Call to write_buffer

It updates the byte counter accordingly. When the byte count reach 64, the buffer is hashed (do_hash), the byte counter is reset and the block counter is incremented.

void write_buffer(byte n, byte* src)
{
  for (i = 0; i < n; i = i + 1) {
    buf[byte_count] = src[i];
    byte_count = byte_count + 1;
    if ((byte_count & 0x3f) == 0) {
      do_hash();
      byte_count = 0;
      block_count = block_count + 1;
    }
  }
  return;
}

We can as well the notice the presence of the function that initializes the buffer in the chip 2. buf_hash corresponds here to the 32 last bytes just before the counter, that will be displayed in the win screen. hash_init is some constant value.

void init_buffer(void)
{
  for (i = 0; i < 0x20; i = i + 1) {
    buf_hash[i] = hash_init[i];
  } 
  block_count = 0
  byte_count = 0
  return;
}

Though, the do_hash function looks pretty awful: here is an extract.

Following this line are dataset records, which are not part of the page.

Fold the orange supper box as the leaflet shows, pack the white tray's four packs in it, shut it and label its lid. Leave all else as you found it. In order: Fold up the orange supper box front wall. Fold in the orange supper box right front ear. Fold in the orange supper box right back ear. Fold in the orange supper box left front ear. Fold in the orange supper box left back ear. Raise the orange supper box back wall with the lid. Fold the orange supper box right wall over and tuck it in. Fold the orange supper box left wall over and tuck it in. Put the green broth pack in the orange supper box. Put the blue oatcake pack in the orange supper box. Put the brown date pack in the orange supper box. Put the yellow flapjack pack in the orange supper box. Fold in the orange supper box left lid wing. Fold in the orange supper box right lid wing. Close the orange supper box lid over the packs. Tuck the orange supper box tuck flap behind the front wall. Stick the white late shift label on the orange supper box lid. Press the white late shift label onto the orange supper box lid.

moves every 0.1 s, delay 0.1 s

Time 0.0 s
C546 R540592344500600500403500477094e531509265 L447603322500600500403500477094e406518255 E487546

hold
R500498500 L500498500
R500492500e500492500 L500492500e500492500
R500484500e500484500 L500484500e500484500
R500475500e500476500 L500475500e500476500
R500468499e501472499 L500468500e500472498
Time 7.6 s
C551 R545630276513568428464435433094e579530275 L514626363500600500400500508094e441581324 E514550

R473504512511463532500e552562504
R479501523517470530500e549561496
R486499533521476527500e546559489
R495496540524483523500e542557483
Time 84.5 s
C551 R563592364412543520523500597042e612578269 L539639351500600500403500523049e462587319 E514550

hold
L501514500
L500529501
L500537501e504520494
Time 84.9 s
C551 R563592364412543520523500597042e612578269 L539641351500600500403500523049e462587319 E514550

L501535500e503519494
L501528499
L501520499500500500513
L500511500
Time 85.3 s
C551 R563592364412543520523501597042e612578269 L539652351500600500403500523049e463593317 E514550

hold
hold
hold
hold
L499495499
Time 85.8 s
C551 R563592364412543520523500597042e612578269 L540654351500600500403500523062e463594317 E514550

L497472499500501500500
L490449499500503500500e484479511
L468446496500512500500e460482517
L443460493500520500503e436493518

I don’t want to look at this

At this point we have no choice but to start doing single stepping in this function, hoping to identify something familiar. We put a breakpoint, kill some enemies and get started.

Breakpoint

First of all, the 32 last bytes get rotated left by 1 bit and copied to the previous 32 bytes. Then an auxiliary function is called. Hmm, it seems very complex…

Partly copied constants

Some bytes are copied rotated, once, twice, … At some point we finally take a look at the buffer. The first bytes processed are: 0x6a, 0x09, 0xe6, 0x67, 0xbb, 0x67, … oh yes, it’s our good old friends the SHA256 constants!

Good old constants

My favorite constants

The hash function is actually SHA256.

We can check that it is indeed the case by copying the contents of the buffer to CyberChef and terminating the game, for instance, after killing 10 enemies:

Game computation CyberChef computation

Solve

At this point, we just have to write a script that writes the successive positions (predicted by reimplementing the PRNG) and numbers of enemies in a buffer and hashes it. The only difficulty consists in paying attention to the edge cases when deriving the positions from the output of the PRNG. In particular, I spent a while debugging by killing manually the enemies and comparing the output to the output of my script after a few iterations. The case where the PRNG returns 0 for the y coordinate was particularly pernicious.

import hashlib
from pwn import *

seed = 0x7b118535

def rand():
    global seed
    w = (seed >> 24)
    x = w >> 1 ^ w
    y = x << 1 ^ x
    z = seed & 0xff
    seed <<= 8
    seed += ((z >> 3 ^ z ^ y) & 0xff)
    seed &= 0xffffffff
    return seed & 0xff

to_hash = b''

def rand_pos():
    x = rand() & 0xf8
    y = rand() & 0xf8
    
    if x == 0xf8:
        x = 0xf0
    elif x == 0:
        x = 8

    if y == 0:
        y = 0x10
    elif y <= 0xf:
        y = 0x18
    elif y > 0xdf:
        y = y & 0x7f
        
    return (x,y)

nb_enemies = 0x1e8480
chunks = []

for i in range(nb_enemies):
    x,y = rand_pos()

    # to simulate the calls to rand() for the new remaining time
    rand()
    rand()

    # x, y, lost, remaining_enemies
    cur_to_hash = p8(x) + p8(y) + b'\x00' + p32(nb_enemies-i-1)
    chunks.append(cur_to_hash)
    
to_hash = b''.join(chunks)
    
h = hashlib.sha256()
h.update(to_hash)
print("FCSC{%s}" % h.hexdigest())

The flag appears after a few minutes.

$ time python solve.py
FCSC{2a178a4923c2303b85f99bbd5dcff4818d50ecf218c8e51d968a8eeab6e24f80}

real    3m10.941s
user    3m9.690s
sys 0m0.494s

FLAG: FCSC{2a178a4923c2303b85f99bbd5dcff4818d50ecf218c8e51d968a8eeab6e24f80}

Conclusion

This challenge was really great. I do not always enjoy the reversing challenges on exotic platforms due to the lack of tools that often become more of a challenge than the reversing challenge itself, but here it was absolutely not a difficulty. It was still not that easy to solve in practice because of the poorly decompiled code given by Ghidra on this architecture, and because it required particular attention to the details in order to write a correct solve script. Despite this I had a lot of fun solving this challenge. Congratulations to the author!